- Title: UNITED KINGDOM: Poetry is released from the vaults of a news agency archive
- Date: 3rd March 2011
- Summary: LONDON, ENGLAND, UK (MARCH 2, 2011) (REUTERS) JUDE COWAN READING POEM (SOUNDBITE) (English) MEDIA ARCHIVIST AND POET, JUDE COWAN, SAYING: "You can't help but have a response to the images that you see and to the stories that you see, and I needed some way of processing that in a way, I needed somewhere to put the emotions I was having viewing this material, and I found that poetry was a really good vehicle for expressing those feelings." JUDE COWAN CARRYING ARCHIVE TAPE TINS IN VAULT WHERE ARCHIVE MATERIAL IS STORED HANDS RETURNING TINS TO THE SHELF (SOUNDBITE) (English) MEDIA ARCHIVIST AND POET, JUDE COWAN, SAYING: "For the Messengers is for the people who go out all over the world and bring back stories from quite extreme situations so we have news; and so that we can see what's going on.
- Embargoed: 18th March 2011 12:00
- Location: United Kingdom, United Kingdom
- Country: United Kingdom
- Topics: General
- Reuters ID: LVAC18NI8LYLQNAPS2CK98IR3QU1
- Story Text: From her windowless desk in the large basement of London-based British broadcaster, ITN, Jude Cowan catalogues raw footage for the ThomsonReuters news agency video archive. Every major news event from around the world passes across her desk to be logged and filed for future use. Much of the material is of a graphic nature: the aftermath of bombings, air disasters, floods.
In 2008 Jude embarked on an ambitious year-long venture to transform unpackaged television images into poetry. The result is a powerful and moving literary work. For the Messengers is a personal response to those people whose lives, and sometime deaths, were glimpsed through a camera lens and immortalised.
"You can't help but have a response to the images that you see and to the stories that you see, and I needed some way of processing that in a way. I needed somewhere to put the emotions I was having viewing this material, and I found that poetry was a really good vehicle for expressing those feelings," Jude told Reuters.
The volume contains over 100 poems, covering six continents and dozens of themes. Some are quirky, like Iran: Animal Shelter, where dogs - "denounced as Western, unislamic and unclean" by Iranian authorities are lovingly cared for by an army of committed volunteers.
The book is dedicated to Reuters cameraman Fadel Shana, who was killed by an Israeli tank shell in the Gaza Strip on April 16, 2008. The Palestinian-born cameraman was just 23 years old.
"For the Messengers is for the people who go out all over the world and bring back stories from quite extreme situations so we have news; and so that we can see what's going on. The book's dedicated to Fadel Shana who is a Reuters cameraman, who was killed in April of 2008, and, well, it's dedicated to him because he died in the course of collecting a story," Jude said.
Award-winning British news anchor, Jon Snow said Cowan's poetry was remarkable and resonated with authenticity.
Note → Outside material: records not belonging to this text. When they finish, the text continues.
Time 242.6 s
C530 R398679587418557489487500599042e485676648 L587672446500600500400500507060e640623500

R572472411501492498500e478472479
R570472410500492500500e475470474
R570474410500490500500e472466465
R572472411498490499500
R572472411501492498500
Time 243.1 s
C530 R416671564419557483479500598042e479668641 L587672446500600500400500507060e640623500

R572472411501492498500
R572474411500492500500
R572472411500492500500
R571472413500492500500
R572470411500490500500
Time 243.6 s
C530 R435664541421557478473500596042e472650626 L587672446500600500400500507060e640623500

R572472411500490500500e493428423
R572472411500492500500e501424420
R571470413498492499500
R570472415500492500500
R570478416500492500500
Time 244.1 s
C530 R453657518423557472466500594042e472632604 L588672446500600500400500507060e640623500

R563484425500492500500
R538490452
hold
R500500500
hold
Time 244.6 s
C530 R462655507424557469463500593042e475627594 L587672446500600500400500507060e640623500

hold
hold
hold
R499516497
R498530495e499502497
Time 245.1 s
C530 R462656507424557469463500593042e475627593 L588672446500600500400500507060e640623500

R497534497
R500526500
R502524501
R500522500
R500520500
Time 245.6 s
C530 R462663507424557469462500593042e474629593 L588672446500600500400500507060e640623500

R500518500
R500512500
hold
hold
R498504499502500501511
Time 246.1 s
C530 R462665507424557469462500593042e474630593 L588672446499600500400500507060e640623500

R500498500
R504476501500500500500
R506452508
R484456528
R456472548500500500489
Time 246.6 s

"Every poem which entirely derives of her day job - looking at all this footage going through her screen - makes you feel she was there; and she's never been anywhere."
The power of Cowan's poetry is that it is imbued with rich detail that television often misses, said Snow.
"I think it kind of emphasises the absolute core issues within an event and distills them into something which weaves emotionally through your system, and trips all those responses that sometimes television fails to."
Gaza: Reuters Cameraman is a moving account of Shana's death, which he unwittingly filmed, and its devastating aftermath. The video from Shana's camera showed an Israeli tank opening fire. Two seconds after the shot raises dust around its gun, the tape goes blank - seemingly at the moment the cameraman was hit. The Reuters vehicle was an unarmored sport utility vehicle bearing "TV" and "Press" markings. The blast on a country back road left the car shattered and ablaze. Eight Palestinian bystanders were also killed and a Reuters soundman was wounded. The Israeli army expressed its regret but later exonerated the troops who killed him.